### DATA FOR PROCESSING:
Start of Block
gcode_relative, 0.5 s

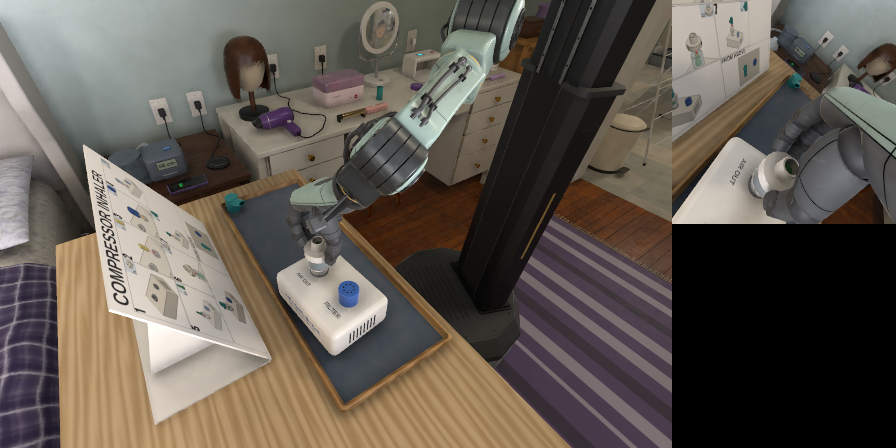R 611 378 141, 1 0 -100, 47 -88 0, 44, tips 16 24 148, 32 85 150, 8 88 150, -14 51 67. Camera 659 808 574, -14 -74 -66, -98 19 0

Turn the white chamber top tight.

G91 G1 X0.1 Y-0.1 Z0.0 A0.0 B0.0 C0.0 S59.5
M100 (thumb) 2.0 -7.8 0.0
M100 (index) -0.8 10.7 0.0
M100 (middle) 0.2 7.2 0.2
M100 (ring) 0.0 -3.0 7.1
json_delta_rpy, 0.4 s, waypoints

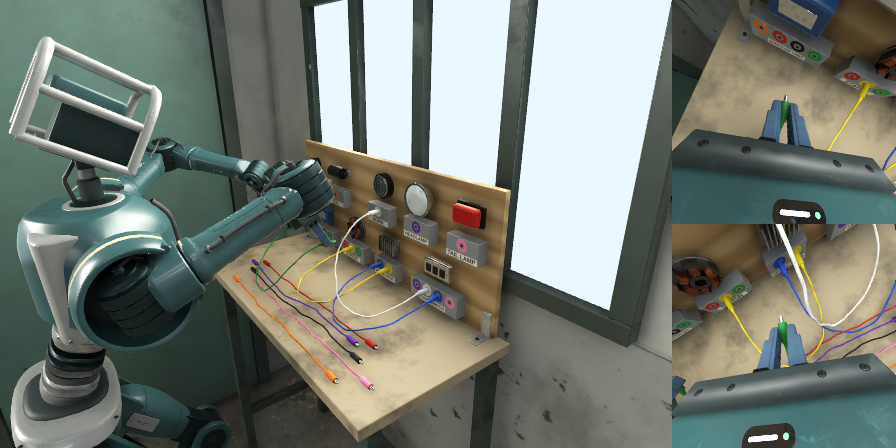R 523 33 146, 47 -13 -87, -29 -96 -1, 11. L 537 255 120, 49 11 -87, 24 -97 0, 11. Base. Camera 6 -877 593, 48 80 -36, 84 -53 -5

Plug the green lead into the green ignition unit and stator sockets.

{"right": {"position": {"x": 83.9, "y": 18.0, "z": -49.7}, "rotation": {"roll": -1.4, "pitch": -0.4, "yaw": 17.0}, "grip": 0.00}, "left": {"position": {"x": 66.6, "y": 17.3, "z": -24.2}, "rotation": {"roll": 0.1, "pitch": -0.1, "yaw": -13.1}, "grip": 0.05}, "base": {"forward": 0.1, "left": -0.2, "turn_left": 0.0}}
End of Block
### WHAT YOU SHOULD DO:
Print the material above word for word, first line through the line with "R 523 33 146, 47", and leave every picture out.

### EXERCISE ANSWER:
gcode_relative, 0.5 s

R 611 378 141, 1 0 -100, 47 -88 0, 44, tips 16 24 148, 32 85 150, 8 88 150, -14 51 67. Camera 659 808 574, -14 -74 -66, -98 19 0

Turn the white chamber top tight.

G91 G1 X0.1 Y-0.1 Z0.0 A0.0 B0.0 C0.0 S59.5
M100 (thumb) 2.0 -7.8 0.0
M100 (index) -0.8 10.7 0.0
M100 (middle) 0.2 7.2 0.2
M100 (ring) 0.0 -3.0 7.1
json_delta_rpy, 0.4 s, waypoints

R 523 33 146, 47 -13 -87, -29 -96 -1, 11. L 537 255 120, 49 11 -87, 24 -97 0, 11. Base. Camera 6 -877 593, 48 80 -36, 84 -53 -5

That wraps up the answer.